The excellent neutron economy also implies that the excess
reactivity requirement to overcome the reactivity deficit
by fuel burnup is minimal. Hence the reactivity control by
control rods (with neutron poisons) is also minimal and the
accidental reactivity insertion events can be dealt with
simple design features. Doppler reactivity feedback is
smaller by about 20-30% compared to oxide fueled fast
reactors. But that is still more than adequate to deal with
prompt reactivity requirements. What is most important is
the overall temperature and power reactivity coefficient.
When the coolant temperature rises or the power increses
for whatever causes, the IFR responds with a negative
reactivity feedback due to coolant density or structure
expansion, which tends to reduce the power and hence the
temperature.

Even in worst case accident events (loss-of-flow and/or
loss-of-heat-sink without scram like TMI-2 or Chernobyl
initiators), the initial coolant temperature rise will
cause thermal expansion of fuel assemblies which increases
neutron leakages, and hence the power is brought down all
by itself without operator actions or safety systems.
Ironically in these events, as the inherent feedbacks try
to bring down the power, the Doppler feedback actually
contributes positive reactivity. (Recall that Doppler was
necessary to protect against inceasing power. When power is
coming down, it tries to raise the power.) This feature is
unique only with the IFR. The metal fuel operates at low
temperature because of a high thermal conductivity (a
factor of 10 higher than oxide), so the stored reactivity,
(Doppler coefficient) x (temperature difference), is too
small  to override the negative feedback due to coolant
temperature rise. In other words, it's the temperature
difference rather than Doppler coeffient itself that
enables this unique inherent safety. Therefore, in IFR the
Doppler feedback is adequate to deal with overpower
transients, and at the same time it enables inherent safety
features in the other extreme accident conditions.

Current Fast Reactor Construction Projects

Russia resumed the construction of BN-800, primarily
driven by the weapons Pu disposition application.
India is constructing a 500 MWe Prototype Fast
Breeder Reactor (PFBR), to be on-line in 2010.
Subsequently four more units of the same size are
planned in two sites by 2020.
China is constructing 65 MWth/20 MWe China
Experimental Fast Reactor, to be on-line in 2009.
Follow-on 800 MWe prototype FBR planned ~2020.
Both China and India envision rapidly growing demand
for nuclear and consider fast breeder reactors to be
essential part of their future energy mix.

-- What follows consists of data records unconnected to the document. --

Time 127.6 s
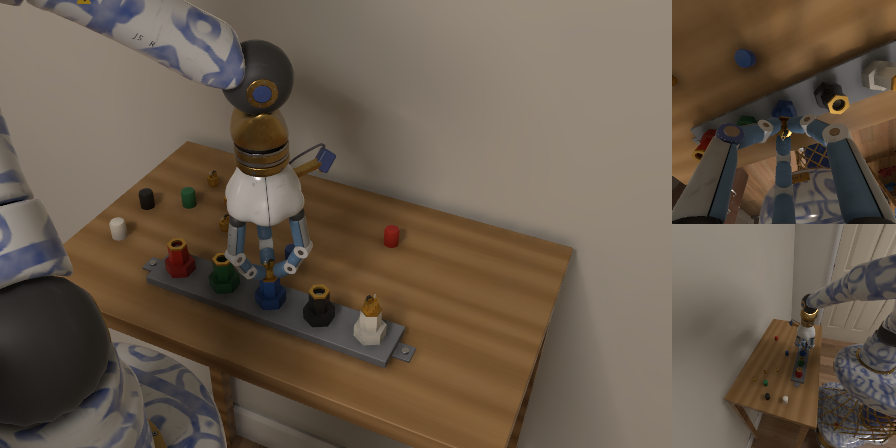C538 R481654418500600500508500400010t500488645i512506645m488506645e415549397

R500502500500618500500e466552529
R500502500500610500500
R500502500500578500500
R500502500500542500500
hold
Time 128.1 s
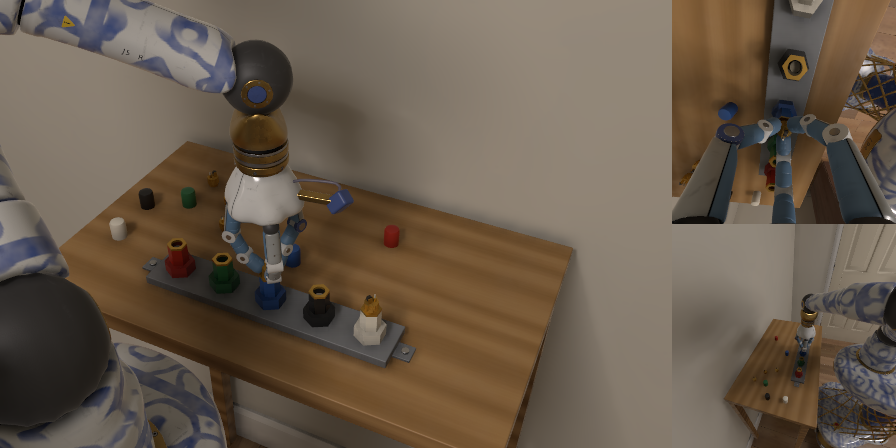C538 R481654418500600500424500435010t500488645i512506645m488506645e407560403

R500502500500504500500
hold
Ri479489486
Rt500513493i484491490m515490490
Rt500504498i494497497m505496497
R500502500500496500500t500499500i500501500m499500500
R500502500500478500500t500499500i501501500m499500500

There is a growing international consensus that these
five criteria are what the next-generation advanced nuclear
system must meet to be broadly acceptable for the 21st
century and beyond, namely:

* Reduce the volume and toxicity of nuclear waste.
* Keep nuclear materials unsuitable for direct use in weapons.
* Be passively safe based on characteristics inherent in the reactor design and materials.
* Provide a long-term energy source not limited by resources.
* Be economically competitive with other electricity sources.